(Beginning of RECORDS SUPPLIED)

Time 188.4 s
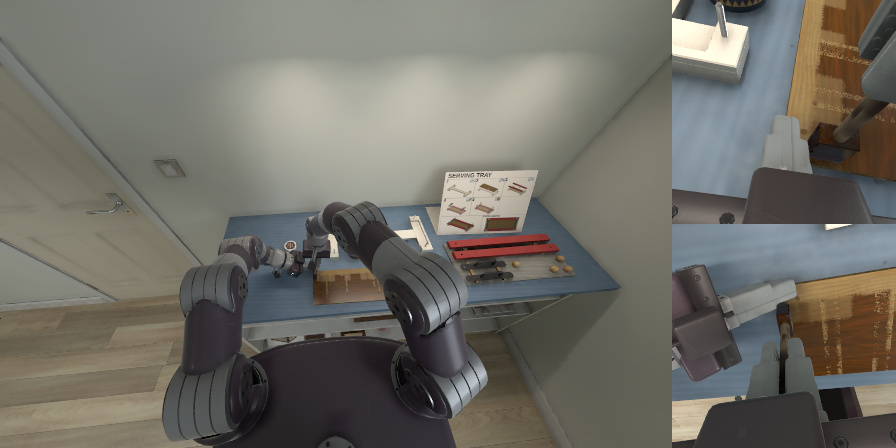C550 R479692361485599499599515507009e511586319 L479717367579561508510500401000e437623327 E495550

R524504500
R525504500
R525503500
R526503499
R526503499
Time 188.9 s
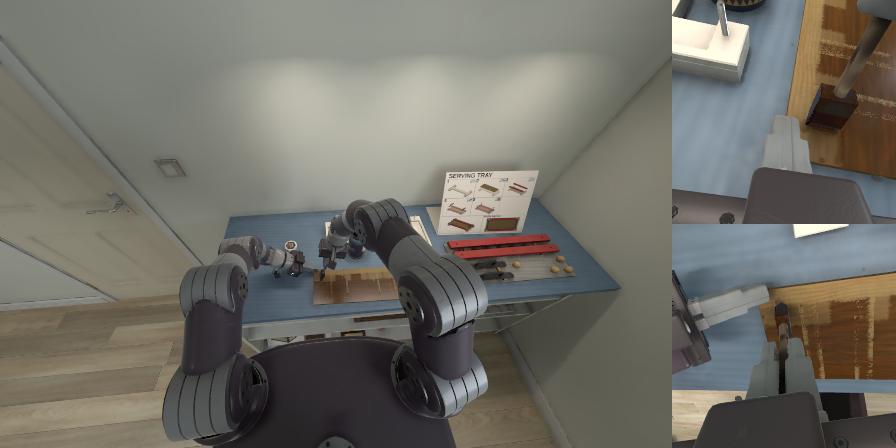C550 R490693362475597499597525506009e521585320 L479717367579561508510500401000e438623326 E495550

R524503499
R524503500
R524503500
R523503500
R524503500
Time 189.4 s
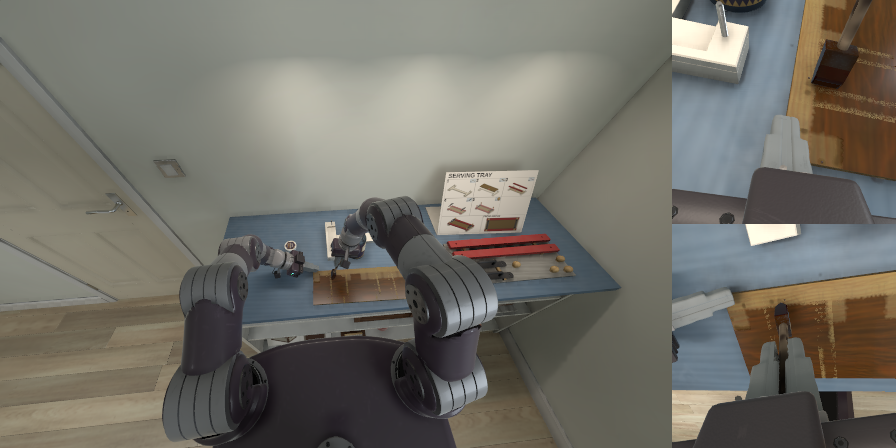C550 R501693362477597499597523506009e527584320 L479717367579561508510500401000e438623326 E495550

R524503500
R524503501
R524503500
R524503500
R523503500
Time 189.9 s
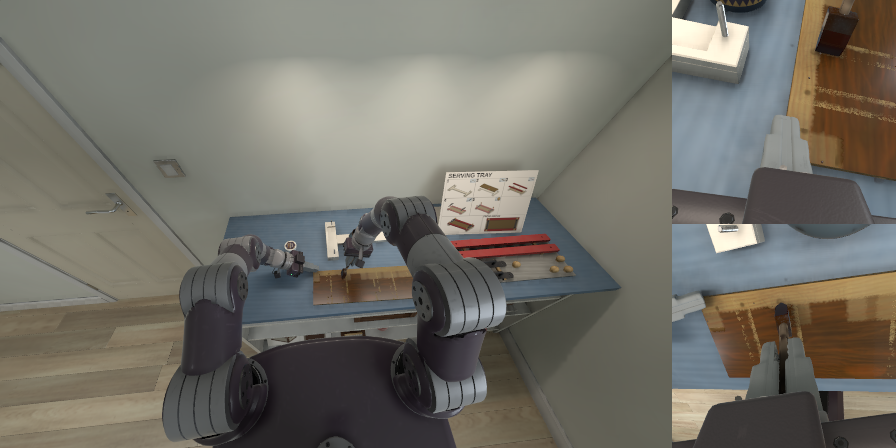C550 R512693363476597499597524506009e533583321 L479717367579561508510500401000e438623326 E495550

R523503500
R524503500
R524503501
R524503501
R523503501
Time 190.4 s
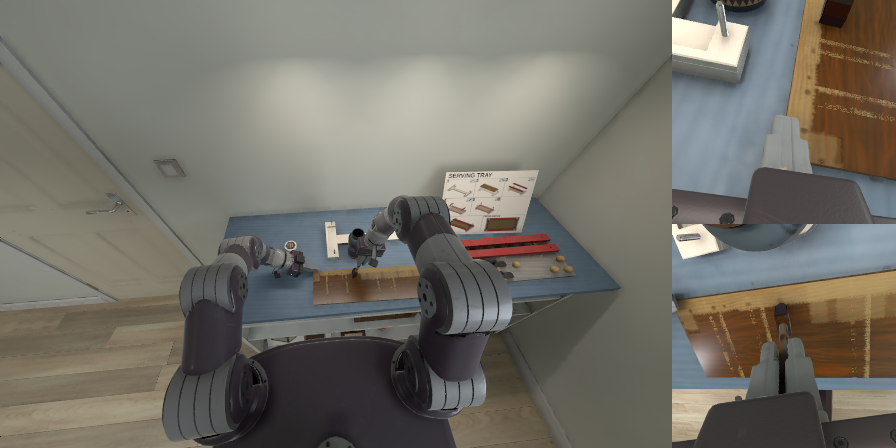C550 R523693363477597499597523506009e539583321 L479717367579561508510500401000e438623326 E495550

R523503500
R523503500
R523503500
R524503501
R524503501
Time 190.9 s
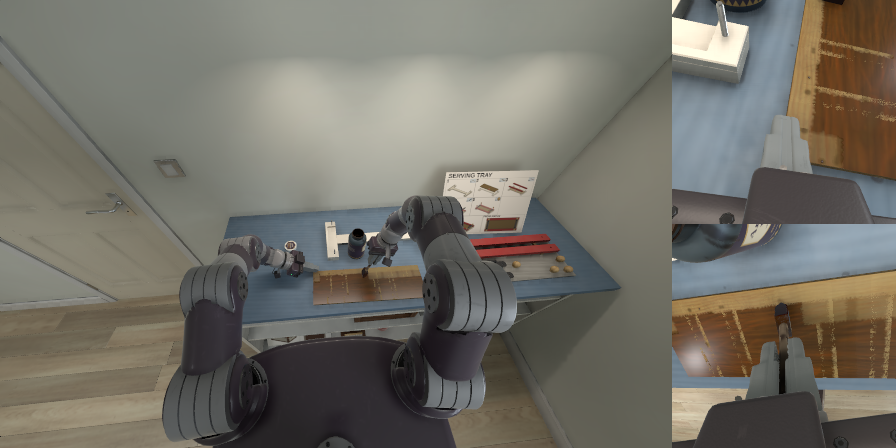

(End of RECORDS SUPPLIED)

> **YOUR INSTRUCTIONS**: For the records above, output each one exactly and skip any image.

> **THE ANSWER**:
Time 188.4 s
C550 R479692361485599499599515507009e511586319 L479717367579561508510500401000e437623327 E495550

R524504500
R525504500
R525503500
R526503499
R526503499
Time 188.9 s
C550 R490693362475597499597525506009e521585320 L479717367579561508510500401000e438623326 E495550

R524503499
R524503500
R524503500
R523503500
R524503500
Time 189.4 s
C550 R501693362477597499597523506009e527584320 L479717367579561508510500401000e438623326 E495550

R524503500
R524503501
R524503500
R524503500
R523503500
Time 189.9 s
C550 R512693363476597499597524506009e533583321 L479717367579561508510500401000e438623326 E495550

R523503500
R524503500
R524503501
R524503501
R523503501
Time 190.4 s
C550 R523693363477597499597523506009e539583321 L479717367579561508510500401000e438623326 E495550

R523503500
R523503500
R523503500
R524503501
R524503501
Time 190.9 s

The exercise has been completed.